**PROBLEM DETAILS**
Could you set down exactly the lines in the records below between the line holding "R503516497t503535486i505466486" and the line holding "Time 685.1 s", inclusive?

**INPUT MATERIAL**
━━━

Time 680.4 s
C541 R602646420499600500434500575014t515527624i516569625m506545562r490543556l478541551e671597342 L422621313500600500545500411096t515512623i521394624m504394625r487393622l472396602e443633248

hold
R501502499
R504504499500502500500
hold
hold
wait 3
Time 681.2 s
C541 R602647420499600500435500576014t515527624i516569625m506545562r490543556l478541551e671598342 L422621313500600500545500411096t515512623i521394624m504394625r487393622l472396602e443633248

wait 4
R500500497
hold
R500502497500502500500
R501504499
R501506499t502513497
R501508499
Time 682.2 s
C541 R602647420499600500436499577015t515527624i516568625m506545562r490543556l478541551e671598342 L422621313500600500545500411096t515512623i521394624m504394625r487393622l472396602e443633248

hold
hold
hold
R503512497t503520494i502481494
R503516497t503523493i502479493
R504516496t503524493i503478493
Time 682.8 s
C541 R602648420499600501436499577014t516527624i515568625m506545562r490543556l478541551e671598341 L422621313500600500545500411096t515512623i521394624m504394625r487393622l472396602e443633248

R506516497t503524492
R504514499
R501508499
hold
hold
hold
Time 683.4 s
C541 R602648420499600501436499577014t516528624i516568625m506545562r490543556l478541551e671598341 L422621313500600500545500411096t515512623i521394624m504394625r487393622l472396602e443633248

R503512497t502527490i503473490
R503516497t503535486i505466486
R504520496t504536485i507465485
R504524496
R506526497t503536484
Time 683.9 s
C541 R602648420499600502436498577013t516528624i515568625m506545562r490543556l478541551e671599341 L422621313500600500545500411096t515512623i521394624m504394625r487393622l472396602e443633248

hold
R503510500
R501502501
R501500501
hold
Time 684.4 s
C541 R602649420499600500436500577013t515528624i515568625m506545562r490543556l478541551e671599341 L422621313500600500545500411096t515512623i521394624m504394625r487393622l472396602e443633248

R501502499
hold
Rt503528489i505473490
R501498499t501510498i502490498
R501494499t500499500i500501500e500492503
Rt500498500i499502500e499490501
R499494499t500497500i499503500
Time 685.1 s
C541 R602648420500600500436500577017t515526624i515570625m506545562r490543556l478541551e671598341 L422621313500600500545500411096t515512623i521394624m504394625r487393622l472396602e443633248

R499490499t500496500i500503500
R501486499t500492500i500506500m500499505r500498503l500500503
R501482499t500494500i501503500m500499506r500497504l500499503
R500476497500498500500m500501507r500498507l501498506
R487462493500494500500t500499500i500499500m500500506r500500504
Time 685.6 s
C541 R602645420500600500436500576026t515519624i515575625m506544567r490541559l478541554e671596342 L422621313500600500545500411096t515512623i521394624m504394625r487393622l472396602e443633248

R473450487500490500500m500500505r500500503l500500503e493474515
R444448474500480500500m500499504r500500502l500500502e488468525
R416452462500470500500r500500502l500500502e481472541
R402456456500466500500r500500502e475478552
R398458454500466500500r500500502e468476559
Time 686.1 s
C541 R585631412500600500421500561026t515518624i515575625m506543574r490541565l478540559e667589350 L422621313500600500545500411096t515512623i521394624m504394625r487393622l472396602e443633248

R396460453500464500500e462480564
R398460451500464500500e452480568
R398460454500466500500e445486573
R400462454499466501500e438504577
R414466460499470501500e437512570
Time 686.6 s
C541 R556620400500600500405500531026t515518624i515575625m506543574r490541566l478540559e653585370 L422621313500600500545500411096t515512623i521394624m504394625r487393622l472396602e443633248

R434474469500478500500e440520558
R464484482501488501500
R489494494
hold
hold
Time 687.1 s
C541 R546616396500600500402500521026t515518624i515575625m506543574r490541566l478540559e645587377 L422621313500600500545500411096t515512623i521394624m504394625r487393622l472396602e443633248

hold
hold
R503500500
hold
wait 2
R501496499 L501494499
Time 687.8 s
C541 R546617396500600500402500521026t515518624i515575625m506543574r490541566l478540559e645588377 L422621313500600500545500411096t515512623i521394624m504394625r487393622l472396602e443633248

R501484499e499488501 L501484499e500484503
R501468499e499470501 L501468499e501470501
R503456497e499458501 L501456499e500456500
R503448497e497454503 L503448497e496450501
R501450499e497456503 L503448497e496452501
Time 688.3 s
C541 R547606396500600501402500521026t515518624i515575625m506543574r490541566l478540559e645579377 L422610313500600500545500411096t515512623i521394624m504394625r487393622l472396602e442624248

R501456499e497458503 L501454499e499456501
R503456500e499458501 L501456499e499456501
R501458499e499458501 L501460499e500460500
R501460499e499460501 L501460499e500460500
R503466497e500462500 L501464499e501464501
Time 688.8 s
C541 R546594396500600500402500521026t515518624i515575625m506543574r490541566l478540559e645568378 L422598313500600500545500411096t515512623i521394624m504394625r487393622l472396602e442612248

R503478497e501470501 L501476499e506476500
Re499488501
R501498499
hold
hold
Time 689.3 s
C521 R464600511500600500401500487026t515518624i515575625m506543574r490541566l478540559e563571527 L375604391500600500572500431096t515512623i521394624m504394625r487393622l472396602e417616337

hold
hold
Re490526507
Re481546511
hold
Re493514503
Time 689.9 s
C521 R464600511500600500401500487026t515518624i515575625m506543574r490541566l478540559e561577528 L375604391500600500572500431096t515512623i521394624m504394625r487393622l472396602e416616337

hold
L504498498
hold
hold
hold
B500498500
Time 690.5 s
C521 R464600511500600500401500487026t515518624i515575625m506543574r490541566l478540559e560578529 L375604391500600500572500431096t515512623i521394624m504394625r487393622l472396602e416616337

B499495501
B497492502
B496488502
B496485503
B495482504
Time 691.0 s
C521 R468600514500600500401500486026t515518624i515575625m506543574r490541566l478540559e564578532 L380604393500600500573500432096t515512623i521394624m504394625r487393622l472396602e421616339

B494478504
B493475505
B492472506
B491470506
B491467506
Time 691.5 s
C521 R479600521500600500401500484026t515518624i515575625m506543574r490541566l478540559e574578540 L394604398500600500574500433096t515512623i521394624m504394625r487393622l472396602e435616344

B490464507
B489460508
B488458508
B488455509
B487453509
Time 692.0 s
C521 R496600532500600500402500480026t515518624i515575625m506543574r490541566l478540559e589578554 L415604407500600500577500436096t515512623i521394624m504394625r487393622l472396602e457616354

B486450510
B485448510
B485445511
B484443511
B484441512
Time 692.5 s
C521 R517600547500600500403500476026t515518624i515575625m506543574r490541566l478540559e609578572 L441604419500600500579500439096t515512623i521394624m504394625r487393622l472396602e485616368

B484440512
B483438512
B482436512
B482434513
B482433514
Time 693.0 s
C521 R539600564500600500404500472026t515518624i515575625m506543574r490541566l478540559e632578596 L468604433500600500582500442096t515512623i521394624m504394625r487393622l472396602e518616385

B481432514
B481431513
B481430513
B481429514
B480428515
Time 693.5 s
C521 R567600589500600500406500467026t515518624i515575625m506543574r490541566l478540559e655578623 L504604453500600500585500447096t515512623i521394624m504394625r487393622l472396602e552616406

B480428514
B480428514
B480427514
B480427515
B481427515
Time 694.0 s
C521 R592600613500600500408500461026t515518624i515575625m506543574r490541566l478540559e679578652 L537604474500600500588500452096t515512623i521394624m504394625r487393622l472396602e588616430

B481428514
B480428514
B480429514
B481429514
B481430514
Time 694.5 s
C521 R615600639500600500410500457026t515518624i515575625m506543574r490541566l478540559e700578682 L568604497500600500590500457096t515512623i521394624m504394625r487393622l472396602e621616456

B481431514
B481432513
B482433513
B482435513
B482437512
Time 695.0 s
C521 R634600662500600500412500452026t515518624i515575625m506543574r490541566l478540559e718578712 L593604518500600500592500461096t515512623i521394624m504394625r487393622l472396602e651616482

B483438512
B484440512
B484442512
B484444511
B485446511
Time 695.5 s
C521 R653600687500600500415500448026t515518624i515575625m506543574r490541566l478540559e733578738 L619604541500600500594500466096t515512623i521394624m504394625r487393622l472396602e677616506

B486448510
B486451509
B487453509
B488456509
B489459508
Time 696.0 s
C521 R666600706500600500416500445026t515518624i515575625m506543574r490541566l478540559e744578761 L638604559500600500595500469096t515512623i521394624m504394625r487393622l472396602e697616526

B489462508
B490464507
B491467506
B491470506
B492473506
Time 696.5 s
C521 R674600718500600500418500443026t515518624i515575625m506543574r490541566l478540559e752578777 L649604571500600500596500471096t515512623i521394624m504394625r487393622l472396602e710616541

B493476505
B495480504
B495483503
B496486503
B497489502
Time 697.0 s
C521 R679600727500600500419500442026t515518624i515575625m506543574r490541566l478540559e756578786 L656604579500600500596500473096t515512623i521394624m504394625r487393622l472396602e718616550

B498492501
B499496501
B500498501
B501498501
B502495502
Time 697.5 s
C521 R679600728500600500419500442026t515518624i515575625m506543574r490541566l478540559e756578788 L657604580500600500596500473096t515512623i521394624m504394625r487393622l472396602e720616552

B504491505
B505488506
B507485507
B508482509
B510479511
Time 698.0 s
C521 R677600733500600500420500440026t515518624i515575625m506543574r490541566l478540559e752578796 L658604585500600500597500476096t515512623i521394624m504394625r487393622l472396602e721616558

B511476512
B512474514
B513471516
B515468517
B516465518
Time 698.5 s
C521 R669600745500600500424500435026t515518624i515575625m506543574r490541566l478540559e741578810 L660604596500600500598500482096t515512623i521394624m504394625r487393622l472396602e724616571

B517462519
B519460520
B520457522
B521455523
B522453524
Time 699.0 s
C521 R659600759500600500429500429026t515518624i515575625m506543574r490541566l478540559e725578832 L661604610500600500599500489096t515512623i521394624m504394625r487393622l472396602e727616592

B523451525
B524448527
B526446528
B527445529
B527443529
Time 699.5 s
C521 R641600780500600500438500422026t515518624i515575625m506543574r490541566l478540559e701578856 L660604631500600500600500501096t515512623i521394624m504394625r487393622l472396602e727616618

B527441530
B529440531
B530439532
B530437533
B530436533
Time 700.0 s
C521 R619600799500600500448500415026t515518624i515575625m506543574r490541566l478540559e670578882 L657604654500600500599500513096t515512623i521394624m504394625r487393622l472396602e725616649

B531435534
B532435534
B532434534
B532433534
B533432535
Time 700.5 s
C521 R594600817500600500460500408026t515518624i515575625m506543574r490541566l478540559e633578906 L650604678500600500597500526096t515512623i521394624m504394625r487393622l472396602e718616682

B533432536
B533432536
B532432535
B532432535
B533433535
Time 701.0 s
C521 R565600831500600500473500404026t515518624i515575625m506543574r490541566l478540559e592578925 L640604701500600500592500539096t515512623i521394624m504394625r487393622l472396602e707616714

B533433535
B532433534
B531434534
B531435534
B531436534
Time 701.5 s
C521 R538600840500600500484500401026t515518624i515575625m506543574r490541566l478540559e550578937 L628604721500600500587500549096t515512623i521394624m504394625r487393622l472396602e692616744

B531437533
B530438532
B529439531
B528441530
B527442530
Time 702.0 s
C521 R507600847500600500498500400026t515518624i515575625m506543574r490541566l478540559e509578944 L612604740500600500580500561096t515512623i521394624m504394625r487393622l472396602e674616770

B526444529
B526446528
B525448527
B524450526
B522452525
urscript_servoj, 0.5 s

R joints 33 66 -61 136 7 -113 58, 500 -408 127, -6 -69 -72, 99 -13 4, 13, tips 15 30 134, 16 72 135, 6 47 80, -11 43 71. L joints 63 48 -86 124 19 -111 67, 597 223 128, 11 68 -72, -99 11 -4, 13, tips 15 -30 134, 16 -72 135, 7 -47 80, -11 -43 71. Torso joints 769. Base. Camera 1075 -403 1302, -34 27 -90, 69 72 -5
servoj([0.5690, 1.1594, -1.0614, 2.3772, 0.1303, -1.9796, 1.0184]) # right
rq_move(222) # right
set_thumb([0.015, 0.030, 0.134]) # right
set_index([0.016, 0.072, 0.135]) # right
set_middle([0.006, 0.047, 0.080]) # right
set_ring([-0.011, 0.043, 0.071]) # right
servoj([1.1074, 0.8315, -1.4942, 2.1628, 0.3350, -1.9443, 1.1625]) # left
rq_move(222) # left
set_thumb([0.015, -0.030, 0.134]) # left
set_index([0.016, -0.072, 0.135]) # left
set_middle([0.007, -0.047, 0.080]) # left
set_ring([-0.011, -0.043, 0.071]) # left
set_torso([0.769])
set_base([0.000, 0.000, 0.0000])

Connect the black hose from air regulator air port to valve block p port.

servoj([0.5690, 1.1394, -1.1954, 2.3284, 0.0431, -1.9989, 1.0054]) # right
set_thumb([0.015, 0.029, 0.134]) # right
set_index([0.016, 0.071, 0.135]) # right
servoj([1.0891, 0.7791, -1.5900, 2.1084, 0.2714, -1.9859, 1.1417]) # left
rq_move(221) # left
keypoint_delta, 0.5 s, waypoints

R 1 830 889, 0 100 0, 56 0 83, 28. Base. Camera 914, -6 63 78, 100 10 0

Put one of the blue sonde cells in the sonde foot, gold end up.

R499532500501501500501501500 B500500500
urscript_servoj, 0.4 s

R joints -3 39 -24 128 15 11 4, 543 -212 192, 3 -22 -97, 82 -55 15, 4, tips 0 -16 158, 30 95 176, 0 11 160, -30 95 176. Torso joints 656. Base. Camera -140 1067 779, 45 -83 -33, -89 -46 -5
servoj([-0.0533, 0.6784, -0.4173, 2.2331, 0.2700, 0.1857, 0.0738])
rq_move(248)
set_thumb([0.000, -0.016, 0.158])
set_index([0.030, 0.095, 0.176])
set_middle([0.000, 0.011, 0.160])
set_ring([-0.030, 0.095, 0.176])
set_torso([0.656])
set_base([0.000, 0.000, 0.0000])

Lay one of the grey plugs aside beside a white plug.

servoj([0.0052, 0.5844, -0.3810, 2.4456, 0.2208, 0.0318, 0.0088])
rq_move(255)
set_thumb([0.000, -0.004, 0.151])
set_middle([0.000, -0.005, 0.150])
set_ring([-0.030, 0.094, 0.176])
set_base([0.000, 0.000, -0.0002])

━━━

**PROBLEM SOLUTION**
R503516497t503535486i505466486
R504520496t504536485i507465485
R504524496
R506526497t503536484
Time 683.9 s
C541 R602648420499600502436498577013t516528624i515568625m506545562r490543556l478541551e671599341 L422621313500600500545500411096t515512623i521394624m504394625r487393622l472396602e443633248

hold
R503510500
R501502501
R501500501
hold
Time 684.4 s
C541 R602649420499600500436500577013t515528624i515568625m506545562r490543556l478541551e671599341 L422621313500600500545500411096t515512623i521394624m504394625r487393622l472396602e443633248

R501502499
hold
Rt503528489i505473490
R501498499t501510498i502490498
R501494499t500499500i500501500e500492503
Rt500498500i499502500e499490501
R499494499t500497500i499503500
Time 685.1 s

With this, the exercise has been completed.